The present invention also includes logic which reduces latency problems in the snooping operation of the first level cache. As discussed in the background of the invention, latency problems may result in cache systems from the dual requirement that a cache both service accesses from the processor and snoop system bus memory accesses. In the preferred embodiment of the invention, in every processor read that is
transmitted to the second level cache, i.e., first level cache read misses, latency reduction logic in the second level cache controller gains control of the address inputs of the first level cache for snooping purposes. Since the first level cache has already presented the respective address of the data that it requests to the second level cache, the first level cache no longer needs its address bus for the read cycle anyway. Thus, the read operation continues unhindered, and in addition, the first level cache is prepared for an upcoming snoop cycle.
Therefore, a method and apparatus for reducing the snooping requirements of a cache system are disclosed. In addition, a method and apparatus for reducing latency problems in the snooping operations of a cache system are disclosed.
A better understanding of the present invention can be obtained with the following detailed description of the preferred embodiment is considered in
conjunction with the following drawings, in which:
Figure 1 is an exploded, perspective illustration of a modular computer system incorporating snoop control logic and latency prevention logic according to the present invention;
Figure 2 is a block diagram illustrating the first level and second level cache systems;
Figure 3 is a more detailed block diagram of the second level cache controller of Figure 2;
Figure 4 illustrates SAMELINE generation logic in the memory controller of Figure 1;
Figures 5 and 7 are schematic logic diagrams of snoop control logic in the snoop control block of Figure 3;
Figure 6 is a timing diagram illustrating
operation of the logic of Figure 5;
Figure 8 is a schematic logic diagram of snoop control logic in the processor bus interface block of Figure 3; and Figure 9 is a schematic logic diagram of latency reduction logic in the processor bus interface block of Figure 3.
The present invention is incorporated into a modular computer system in the disclosed embodiment.

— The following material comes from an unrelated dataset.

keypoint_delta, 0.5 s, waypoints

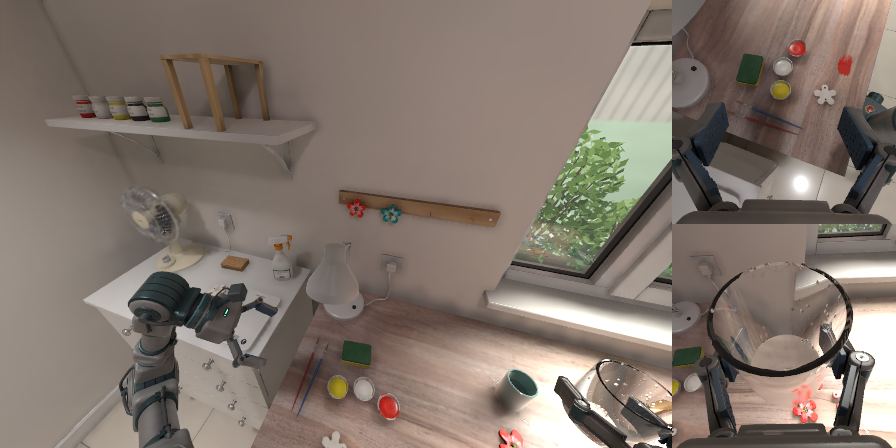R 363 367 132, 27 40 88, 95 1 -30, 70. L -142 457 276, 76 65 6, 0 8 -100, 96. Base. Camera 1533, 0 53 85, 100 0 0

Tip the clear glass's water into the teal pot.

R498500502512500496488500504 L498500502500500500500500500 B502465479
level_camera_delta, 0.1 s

However, it is noted that the invention can be
incorporated into virtually any type of computer system, and the following description is intended to describe one environment in which the present invention operates. In the description that follows, a signal name followed by an L indicates that the signal is asserted when it has a logic low value and is the inverse of the signal without an L.

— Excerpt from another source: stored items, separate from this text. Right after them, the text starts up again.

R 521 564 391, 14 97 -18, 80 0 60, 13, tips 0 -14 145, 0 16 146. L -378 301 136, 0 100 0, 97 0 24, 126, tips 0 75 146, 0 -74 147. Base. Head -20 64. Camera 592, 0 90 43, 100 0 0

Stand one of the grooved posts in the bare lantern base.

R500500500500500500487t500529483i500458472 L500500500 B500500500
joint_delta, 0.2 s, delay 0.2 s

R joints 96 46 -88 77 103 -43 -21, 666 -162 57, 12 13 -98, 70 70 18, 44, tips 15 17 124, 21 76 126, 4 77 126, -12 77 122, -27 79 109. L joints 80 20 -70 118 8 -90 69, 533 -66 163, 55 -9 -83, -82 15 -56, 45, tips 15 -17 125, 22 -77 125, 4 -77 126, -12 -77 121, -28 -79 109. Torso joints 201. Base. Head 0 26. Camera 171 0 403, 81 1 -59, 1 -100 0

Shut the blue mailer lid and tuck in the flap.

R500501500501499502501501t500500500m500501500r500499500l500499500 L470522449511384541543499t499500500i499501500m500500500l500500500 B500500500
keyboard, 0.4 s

A modular computer system generally referred to by the letter C is shown in Figure 1. The system C includes a system board S, which includes a number of devices and a series of connectors or slots 20A, 20B and 21. The slots 20A and 20B are connected together by means of a system bus or host bus 80 (Figure 2), and the slots 21 are connected together by an input/output (I/O) bus referred to as the Extended Industry Standard Architecture (EISA) bus (not shown) . The circuitry located on the system board S includes a bus controller 22, referred to as the EISA bus controller (EBC), which controls operations on the EISA bus and interfaces between the host bus 80 and the EISA bus. Related to the bus controller 22 is an integrated system
peripheral (ISP) 24 which contains an interrupt
controller, various timers, a direct memory access (DMA) controller, non-maskable interrupt logic refresh and EISA bus arbitration and prioritization logic. In addition, various data latches/buffers and address latches/buffers referred to as EISA bus buffers (EBBs) 26 and 28 are provided to couple to the EISA bus.
Further, a random logic chip 30, commonly referred to as a system glue chip (SGC), is provided to reduce the overall space and component count of the system board S.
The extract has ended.